Last year was challenging but Preqin claims nearly 80 percent of the investors wanted to increase or keep their allocations in hedge funds for 2019, where nearly one-third (or 29 percent) wanted to increase their exposure into the macro strategies over the concerns of geopolitical changes and slowing global GDP growth.
Global macro hedge funds invest in long and short positions, based on economic and political research predictions on multiple markets, with a view on the performance of a set of securities of those markets.
In 2019, three major trends were carried forward from the last year – first the stimulus deployed by China for its economy, postponement of the interest rate hike decision, and settlement of trade dispute between China and the US. The emerging markets South Korea, Russia, and China continue to appear attractive and Asian economies are expected to benefit from cheaper oil.
In the current year, these funds are attractive, increasing the number of institutional investors. Typically, the markets are correlated to factors where the actual diversification can be accomplished by estimating the actual number of independent factors of exposure.
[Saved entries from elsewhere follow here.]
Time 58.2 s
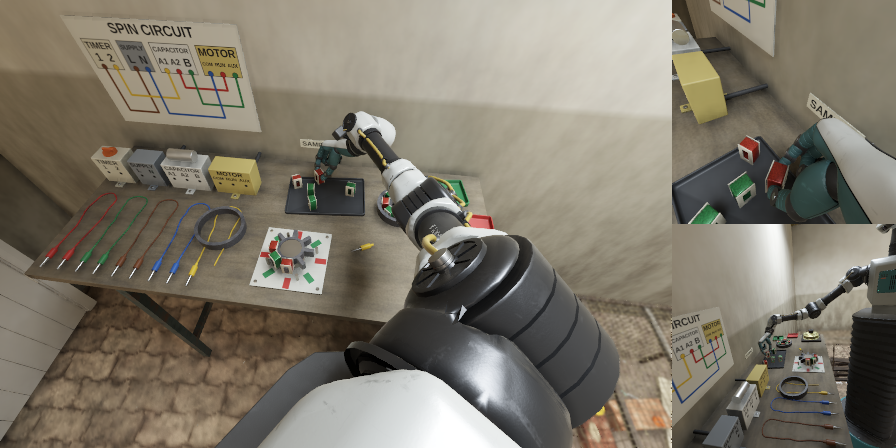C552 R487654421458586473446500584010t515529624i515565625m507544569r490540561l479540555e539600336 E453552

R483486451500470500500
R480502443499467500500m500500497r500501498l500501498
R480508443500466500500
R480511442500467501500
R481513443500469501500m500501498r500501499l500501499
For the macro managers, market reversals and volatility with unsuccessful predictions in the emerging markets and currencies resulted in disastrous outcomes in 2018.
Macro Fund Strategies
Since 2010, the markets were low in volatility, had low rates, and were almost mono-directional, which reversed in 2018, when the trends changed, and managers made wrong bets in a rush leading to a decrease in returns.
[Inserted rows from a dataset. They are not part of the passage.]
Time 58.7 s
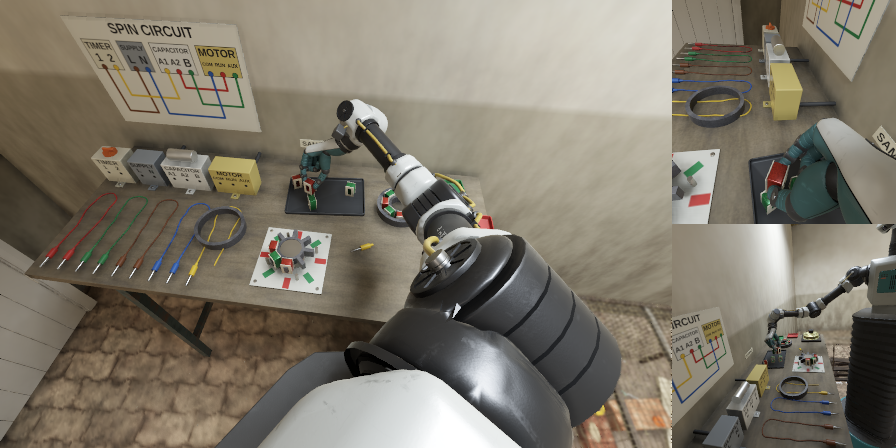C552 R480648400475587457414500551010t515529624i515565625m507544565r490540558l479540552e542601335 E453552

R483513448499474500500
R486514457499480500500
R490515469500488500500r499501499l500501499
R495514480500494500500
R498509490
Such funds started with higher fees, low transparency, and low liquidity options, which have changed into higher liquidity and higher transparency. The fees and pricing vary depending on the strategies adopted to build global portfolios.
As per the research by Bfinance, $2 billion capital inflow into global macro hedge funds was reported in the 12 months till November, where $14.7 billion went out. The median return in macro funds was -4 percent, while, the fund, on average, has been weak in the decade.
Despite the decline in performance in the last quarter of 2018, the Hedge fund managers are positive and are anticipating rebounds in 2019. The fund offers excellent investment transparency and partnerships.
Barclay Hedge Fund offered gains in January
The top performers in January were emerging market Eastern European Equities Index with a 9.12 percent return and the Latin American Index delivered 10.90 percent in the first month of the year as per the Barclay Hedge fund Index, which shows positive resolution of a global trade war and a weak dollar that helped emerging market funds.
However, the fund manager is also predicting otherwise where a global slowdown and inflation raise concerns.
Experts believe the High Yield of Corporate funds can come under pressure and European companies will also be hit by such trends. In the last few months, fluctuation in energy price and a hard Brexit can hit growth. If the trade negotiations are not concluded positively between China and the US, it can affect growth in both countries.